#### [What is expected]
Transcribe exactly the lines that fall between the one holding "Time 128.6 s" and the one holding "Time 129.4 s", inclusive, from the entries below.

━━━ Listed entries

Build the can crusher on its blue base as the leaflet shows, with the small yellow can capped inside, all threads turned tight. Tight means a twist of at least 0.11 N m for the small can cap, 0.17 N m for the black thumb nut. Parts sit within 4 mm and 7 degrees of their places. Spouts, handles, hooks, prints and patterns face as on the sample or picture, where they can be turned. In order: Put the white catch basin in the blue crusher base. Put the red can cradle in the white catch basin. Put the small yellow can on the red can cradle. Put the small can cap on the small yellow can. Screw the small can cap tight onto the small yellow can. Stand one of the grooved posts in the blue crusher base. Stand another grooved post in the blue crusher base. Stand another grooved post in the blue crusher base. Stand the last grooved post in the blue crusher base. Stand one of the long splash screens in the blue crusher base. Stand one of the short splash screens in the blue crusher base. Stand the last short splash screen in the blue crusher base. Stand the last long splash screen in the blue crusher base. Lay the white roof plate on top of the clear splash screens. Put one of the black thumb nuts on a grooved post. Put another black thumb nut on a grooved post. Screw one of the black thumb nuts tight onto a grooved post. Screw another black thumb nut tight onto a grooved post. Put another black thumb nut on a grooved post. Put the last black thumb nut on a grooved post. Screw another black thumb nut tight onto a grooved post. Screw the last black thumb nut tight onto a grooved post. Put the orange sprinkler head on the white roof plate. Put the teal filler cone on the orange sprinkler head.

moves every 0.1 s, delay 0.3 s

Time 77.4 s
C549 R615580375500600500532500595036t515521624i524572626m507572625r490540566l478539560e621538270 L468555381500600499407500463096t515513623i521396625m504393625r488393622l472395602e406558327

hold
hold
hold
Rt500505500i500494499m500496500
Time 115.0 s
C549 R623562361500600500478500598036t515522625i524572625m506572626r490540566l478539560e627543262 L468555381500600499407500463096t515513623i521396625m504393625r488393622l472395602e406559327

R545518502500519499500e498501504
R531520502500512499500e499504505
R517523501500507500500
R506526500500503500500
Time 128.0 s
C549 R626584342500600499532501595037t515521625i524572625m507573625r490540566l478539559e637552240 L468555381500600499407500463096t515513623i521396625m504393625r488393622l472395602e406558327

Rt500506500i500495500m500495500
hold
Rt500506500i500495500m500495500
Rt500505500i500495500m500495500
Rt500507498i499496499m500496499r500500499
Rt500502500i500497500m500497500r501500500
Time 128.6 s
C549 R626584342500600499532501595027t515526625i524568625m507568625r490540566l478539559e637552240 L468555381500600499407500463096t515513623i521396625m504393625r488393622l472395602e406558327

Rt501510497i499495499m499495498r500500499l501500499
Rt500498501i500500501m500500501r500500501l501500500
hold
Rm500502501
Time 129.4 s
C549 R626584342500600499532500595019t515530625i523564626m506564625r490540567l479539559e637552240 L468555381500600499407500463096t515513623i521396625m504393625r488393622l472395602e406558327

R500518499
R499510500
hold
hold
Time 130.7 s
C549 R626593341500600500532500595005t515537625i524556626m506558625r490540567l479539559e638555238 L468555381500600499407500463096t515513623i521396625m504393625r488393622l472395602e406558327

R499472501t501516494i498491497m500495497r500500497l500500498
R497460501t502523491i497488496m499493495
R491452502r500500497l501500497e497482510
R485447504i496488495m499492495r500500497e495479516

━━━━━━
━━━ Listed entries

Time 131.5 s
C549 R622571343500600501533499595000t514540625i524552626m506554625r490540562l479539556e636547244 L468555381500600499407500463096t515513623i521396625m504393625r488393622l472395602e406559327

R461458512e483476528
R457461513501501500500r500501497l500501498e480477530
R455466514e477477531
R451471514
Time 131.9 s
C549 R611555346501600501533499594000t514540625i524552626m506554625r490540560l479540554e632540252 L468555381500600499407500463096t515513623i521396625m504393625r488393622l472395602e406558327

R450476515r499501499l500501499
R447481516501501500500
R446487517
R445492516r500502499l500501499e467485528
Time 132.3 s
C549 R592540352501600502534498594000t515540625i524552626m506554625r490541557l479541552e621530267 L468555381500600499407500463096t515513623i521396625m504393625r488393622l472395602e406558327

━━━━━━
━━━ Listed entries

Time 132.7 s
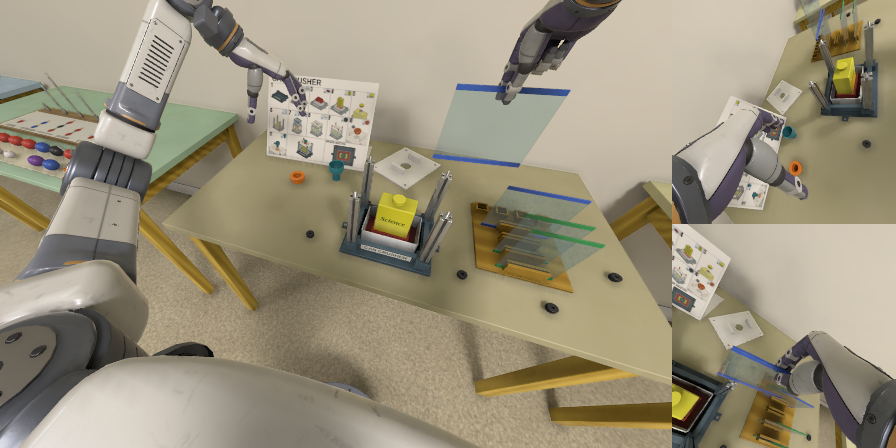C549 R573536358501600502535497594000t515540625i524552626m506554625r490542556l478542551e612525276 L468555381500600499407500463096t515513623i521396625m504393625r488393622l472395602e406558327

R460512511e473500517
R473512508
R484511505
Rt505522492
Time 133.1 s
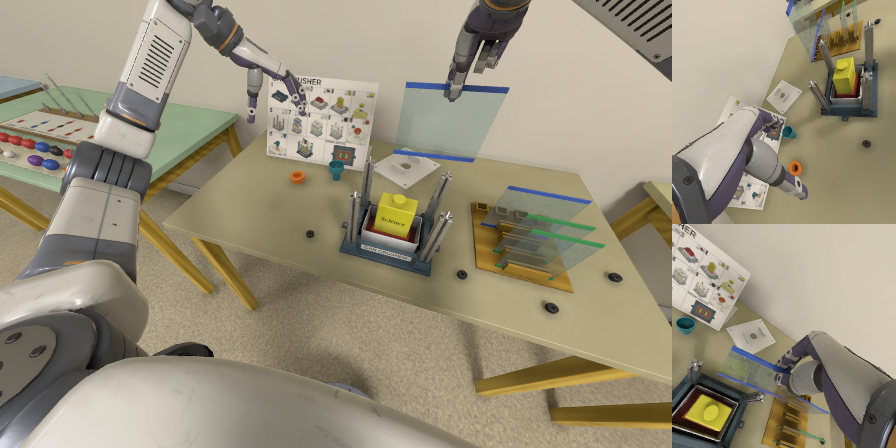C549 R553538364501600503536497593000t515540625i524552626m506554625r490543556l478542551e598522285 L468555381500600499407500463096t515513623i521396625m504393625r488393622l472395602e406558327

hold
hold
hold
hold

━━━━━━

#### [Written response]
Time 128.6 s
C549 R626584342500600499532501595027t515526625i524568625m507568625r490540566l478539559e637552240 L468555381500600499407500463096t515513623i521396625m504393625r488393622l472395602e406558327

Rt501510497i499495499m499495498r500500499l501500499
Rt500498501i500500501m500500501r500500501l501500500
hold
Rm500502501
Time 129.4 s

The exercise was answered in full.